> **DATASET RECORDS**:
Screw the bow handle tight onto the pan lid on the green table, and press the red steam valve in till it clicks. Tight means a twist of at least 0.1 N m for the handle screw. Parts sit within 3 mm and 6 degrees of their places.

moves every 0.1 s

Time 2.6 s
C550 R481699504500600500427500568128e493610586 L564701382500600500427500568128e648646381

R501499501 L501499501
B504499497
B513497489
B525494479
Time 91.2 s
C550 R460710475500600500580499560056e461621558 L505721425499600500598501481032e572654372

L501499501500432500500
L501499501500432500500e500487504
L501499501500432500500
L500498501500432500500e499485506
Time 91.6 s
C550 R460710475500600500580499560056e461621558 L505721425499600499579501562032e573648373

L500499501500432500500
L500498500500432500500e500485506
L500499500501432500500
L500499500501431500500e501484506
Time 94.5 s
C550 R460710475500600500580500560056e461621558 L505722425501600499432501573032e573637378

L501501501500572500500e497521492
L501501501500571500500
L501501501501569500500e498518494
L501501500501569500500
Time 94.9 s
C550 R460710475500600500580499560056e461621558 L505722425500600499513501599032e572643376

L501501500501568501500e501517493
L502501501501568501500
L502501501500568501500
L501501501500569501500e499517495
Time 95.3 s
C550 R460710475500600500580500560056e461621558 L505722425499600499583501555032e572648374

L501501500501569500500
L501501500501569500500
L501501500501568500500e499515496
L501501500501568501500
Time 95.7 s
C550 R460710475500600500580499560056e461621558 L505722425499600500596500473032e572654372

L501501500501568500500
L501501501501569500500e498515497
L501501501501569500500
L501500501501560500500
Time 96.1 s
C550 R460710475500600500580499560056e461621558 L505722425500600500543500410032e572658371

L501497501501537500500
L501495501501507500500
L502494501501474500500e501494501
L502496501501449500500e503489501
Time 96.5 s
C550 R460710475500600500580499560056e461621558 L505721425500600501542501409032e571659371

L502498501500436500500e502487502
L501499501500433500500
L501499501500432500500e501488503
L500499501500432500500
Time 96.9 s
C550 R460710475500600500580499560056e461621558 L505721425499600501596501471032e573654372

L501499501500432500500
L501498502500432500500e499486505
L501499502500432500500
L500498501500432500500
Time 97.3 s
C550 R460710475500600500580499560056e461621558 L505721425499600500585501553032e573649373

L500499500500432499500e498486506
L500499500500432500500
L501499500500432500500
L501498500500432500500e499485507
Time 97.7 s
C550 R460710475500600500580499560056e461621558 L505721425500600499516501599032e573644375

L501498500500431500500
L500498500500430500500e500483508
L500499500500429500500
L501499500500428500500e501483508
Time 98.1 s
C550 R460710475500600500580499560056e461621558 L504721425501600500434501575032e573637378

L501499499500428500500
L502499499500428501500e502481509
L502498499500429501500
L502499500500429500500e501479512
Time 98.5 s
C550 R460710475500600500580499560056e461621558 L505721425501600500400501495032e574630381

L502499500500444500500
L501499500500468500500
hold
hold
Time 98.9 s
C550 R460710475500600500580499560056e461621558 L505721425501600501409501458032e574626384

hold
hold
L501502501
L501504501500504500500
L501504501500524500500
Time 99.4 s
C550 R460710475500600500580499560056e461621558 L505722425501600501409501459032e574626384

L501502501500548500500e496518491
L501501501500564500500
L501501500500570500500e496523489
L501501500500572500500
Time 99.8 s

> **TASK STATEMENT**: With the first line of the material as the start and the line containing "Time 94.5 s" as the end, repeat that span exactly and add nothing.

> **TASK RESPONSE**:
Screw the bow handle tight onto the pan lid on the green table, and press the red steam valve in till it clicks. Tight means a twist of at least 0.1 N m for the handle screw. Parts sit within 3 mm and 6 degrees of their places.

moves every 0.1 s

Time 2.6 s
C550 R481699504500600500427500568128e493610586 L564701382500600500427500568128e648646381

R501499501 L501499501
B504499497
B513497489
B525494479
Time 91.2 s
C550 R460710475500600500580499560056e461621558 L505721425499600500598501481032e572654372

L501499501500432500500
L501499501500432500500e500487504
L501499501500432500500
L500498501500432500500e499485506
Time 91.6 s
C550 R460710475500600500580499560056e461621558 L505721425499600499579501562032e573648373

L500499501500432500500
L500498500500432500500e500485506
L500499500501432500500
L500499500501431500500e501484506
Time 94.5 s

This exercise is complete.